26/02/2013

Le Corbusier’s Secret Laboratory at Moderna Museet

Le Corbusier’s Secret Laboratory at Moderna Museet

Whenever a major exhibition appears about an important artist, architect or designer, it is legitimate to ask oneself what it might tell us that we didn’t already know. Even though every retrospective is surely a perfect occasion to see in person the works we greatly admire, it is that unknown angle about someone’s oeuvre that we might unconsciously seek. Well, Moderna Museet in Stockholm has delighted us recently with just such show about Charles-Édouard Jeanneret, the great architect that is widely known under his famous pseudonym, Le Corbusier.


In more than fifty years of his professional career, Le Corbusier has changed the way both the public as well as the professionals think about architecture, promoting the ideas of modernism as the only possible solution for the future. The show at Moderna Museet shows us though, that even though Le Corbusier was passionately devoted to his rigid modernist aesthetics, he also had a more poetic formalist side.
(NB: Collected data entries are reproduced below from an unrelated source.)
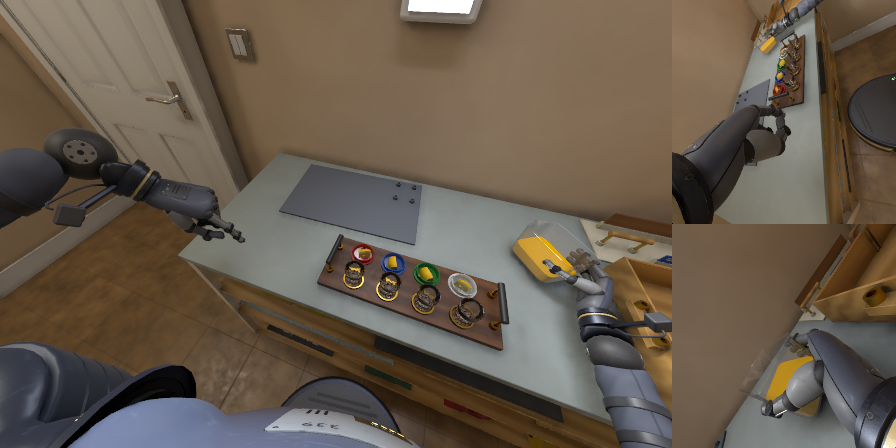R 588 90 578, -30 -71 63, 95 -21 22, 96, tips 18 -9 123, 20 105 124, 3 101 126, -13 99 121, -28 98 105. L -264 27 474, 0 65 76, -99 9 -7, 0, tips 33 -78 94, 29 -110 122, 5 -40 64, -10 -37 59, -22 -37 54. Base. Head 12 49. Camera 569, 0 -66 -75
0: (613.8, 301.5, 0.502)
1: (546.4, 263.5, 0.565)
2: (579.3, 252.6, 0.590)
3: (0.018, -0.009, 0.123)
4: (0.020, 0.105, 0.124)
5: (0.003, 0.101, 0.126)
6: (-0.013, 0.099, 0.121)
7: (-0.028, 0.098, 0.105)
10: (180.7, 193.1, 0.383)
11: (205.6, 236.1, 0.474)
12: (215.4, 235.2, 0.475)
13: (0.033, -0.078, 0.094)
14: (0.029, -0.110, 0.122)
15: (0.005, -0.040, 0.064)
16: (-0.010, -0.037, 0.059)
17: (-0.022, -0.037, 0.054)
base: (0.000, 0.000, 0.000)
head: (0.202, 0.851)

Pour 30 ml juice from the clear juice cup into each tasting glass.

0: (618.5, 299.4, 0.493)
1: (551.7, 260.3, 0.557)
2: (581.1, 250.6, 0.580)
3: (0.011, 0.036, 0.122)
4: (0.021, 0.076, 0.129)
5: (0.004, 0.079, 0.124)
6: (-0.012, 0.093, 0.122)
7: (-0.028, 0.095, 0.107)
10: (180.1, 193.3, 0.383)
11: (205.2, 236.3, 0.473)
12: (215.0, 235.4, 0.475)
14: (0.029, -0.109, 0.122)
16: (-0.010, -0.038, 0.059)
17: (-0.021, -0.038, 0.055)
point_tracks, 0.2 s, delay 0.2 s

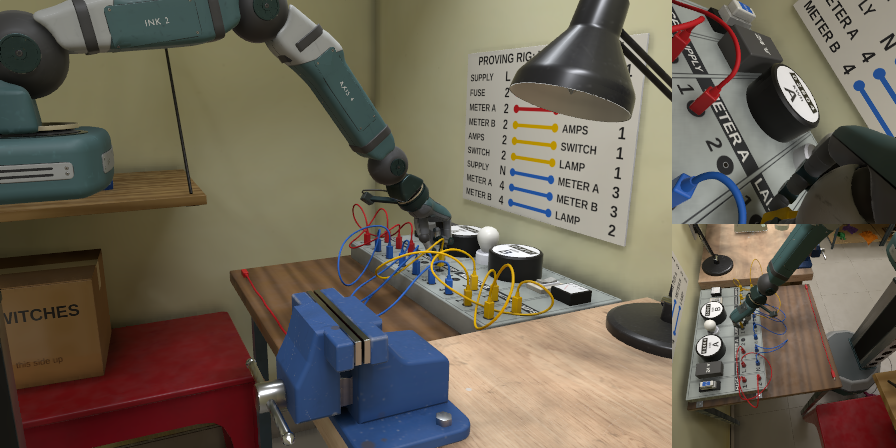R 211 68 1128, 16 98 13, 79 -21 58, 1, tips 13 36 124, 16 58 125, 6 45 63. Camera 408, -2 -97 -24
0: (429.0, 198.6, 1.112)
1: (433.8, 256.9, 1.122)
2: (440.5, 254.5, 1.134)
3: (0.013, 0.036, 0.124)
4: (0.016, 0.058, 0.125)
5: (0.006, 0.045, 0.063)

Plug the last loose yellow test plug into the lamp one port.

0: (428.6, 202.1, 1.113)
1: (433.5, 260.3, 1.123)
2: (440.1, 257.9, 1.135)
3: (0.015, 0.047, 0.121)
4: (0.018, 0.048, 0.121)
And it is precisely that oscillation between his celebration of mechanical objects and his search for poetic forms that the exhibition tries to highlight.
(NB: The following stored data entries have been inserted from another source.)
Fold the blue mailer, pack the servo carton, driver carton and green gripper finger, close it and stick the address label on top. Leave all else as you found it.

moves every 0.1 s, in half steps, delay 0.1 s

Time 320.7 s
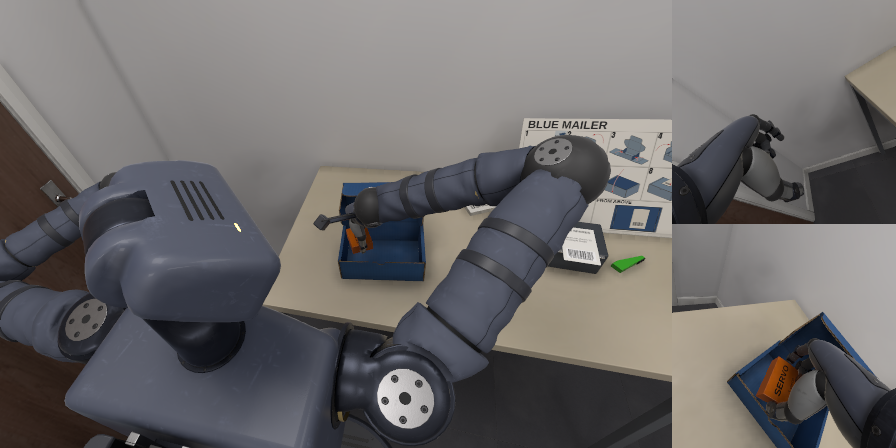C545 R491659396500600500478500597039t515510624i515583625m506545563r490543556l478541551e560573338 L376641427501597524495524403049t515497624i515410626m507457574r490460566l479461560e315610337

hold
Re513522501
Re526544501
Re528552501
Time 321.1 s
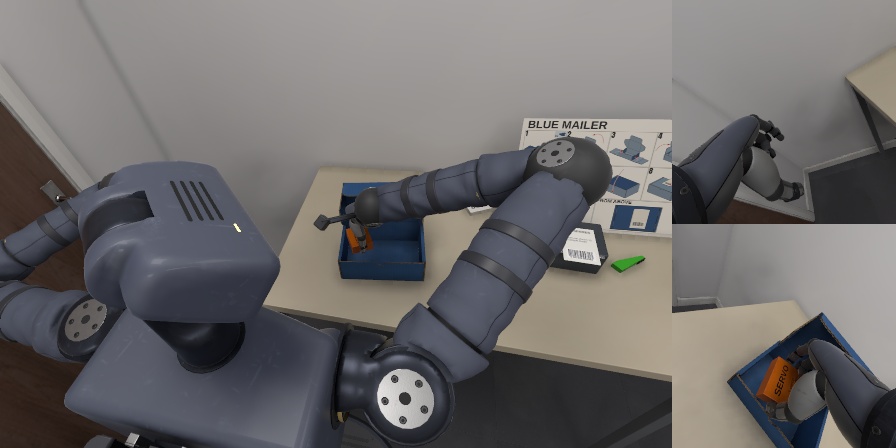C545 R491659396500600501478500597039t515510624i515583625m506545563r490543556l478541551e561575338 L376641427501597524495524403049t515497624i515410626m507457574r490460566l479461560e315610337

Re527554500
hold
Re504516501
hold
Curated by one of the most prolific theoreticians of Le Corbusier’s work, Jean-Louis Cohen, this show is organized in five thematic sections dealing with the major stages of his work: his purist paintings and the villas of the 1920s; his rediscovery of vernacular values in the 1930s; his preoccupation with the synthesis of the arts after 1945; and the complex reminiscences of his late work.


Each chapter of this three-dimensional story tries to unveil the complex relationship between the two different chapters of his work, his artistic experimentation and architectural design, using different materials and forms. The 200 works selected include paintings, landscape drawings, still-lifes, portraits, sculpture, tapestries, furniture, architectural drawings, models of buildings and of entire city plans, books, and photographs. Even though we may think we already know everything about this grand master of architecture, a curious peak into his “secret laboratory” shown in Stockholm may unveil a subtle hidden side of him.


Le Corbusier’s Secret Laboratory is on show at Moderna Museet in Stockholm until the 18th of April 2013.